Separately, there is a larger problem exposed by this approach – the complete lack of control in the search, filtering, and ranking process. For example, what if the researcher wants more control over the source or time frame of the evidence? There is no mechanism to accurately control for this. Yes, you can include these instructions in the prompt, but there is no guarantee that the LLM will follow such instructions precisely.

Now, let’s try this example with Cora.

The researcher is looking for a causal connection between RA and IRAK4, via linkages involving symptoms, cells, cytokines, and pathways, based on their understanding of the domain and their prior knowledge of what makes a strong causal explanation for this case.

These linkages can be easily specified in a Cora “Research Template”, either graphically or via a Natural Language interface (Cora automatically translates natural language queries into a graphical form). Cora can then directly instantiate the entire template and find answers for ALL concepts along with supporting evidence from trusted medical corpora, such as PubMed, in a few seconds. This is shown in Figure 2.

Figure 2: Cora produces answers and evidence for complex multi-relational questions

The user can inspect the answers and evidence for any relationship of interest. Cora pulls answers out of the text automatically, including instances of cells, pathways, cytokines, and symptoms, without requiring a pre-defined schema or ontology. Cora supports filtering the results in various ways, e.g., by date range, authors, or publication journals, and updates the top-ranked answers and corresponding supporting evidence accordingly.

Finally, the user can click the “Show Report” button and get a concise summary of the overall analysis, as shown in Figure 3. This report is generated with the help of an LLM, but grounded to actual evidence snippets for each of the discovered linkages.

Figure 3: Summary of a causal connection between Rheumatoid Arthritis and IRAK4 Inhibition; each link is grounded in real evidence

The above result, which would normally take days if not weeks of searching and reading through several medical articles to piece together the solution, can now be done in Cora in a matter of seconds or a few minutes.
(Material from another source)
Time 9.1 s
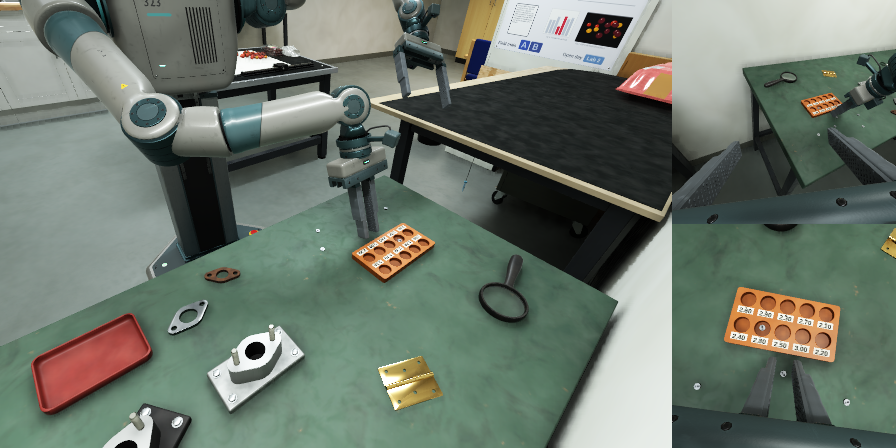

Standalone LLMs, while fast, are simply incapable of delivering the same level of precision, completeness, and validity for such complex multi-relational use-cases.

Note that if the expert did not pre-specify a research template or if the expert’s multi-link template had gaps or incomplete solutions, Cora uses LLMs to generate exploratory hypotheses to fill in the gaps, which are then validated automatically by Cora, thereby combining LLM creativity with Cora’s NLU, search, and grounding capabilities.
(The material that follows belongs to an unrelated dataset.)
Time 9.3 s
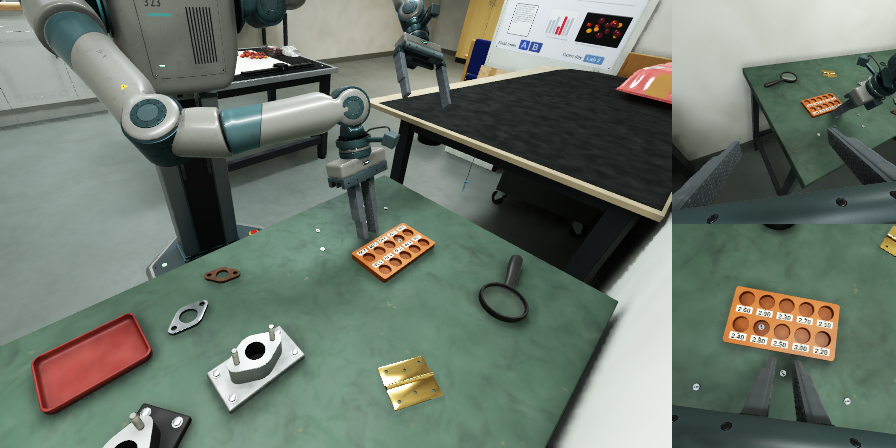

In this manner, Cora combines LLM power for language interpretation, creativity, and synthesis with EC’s NLU, structured search, and logical reasoning technology into a collaborative and trustworthy AI research partner. One that works out-of-the-box, supports fluent interactions, and is fast, like ChatGPT, but with the essential added benefits of producing accurate, grounded research results and valid, reliable inferences.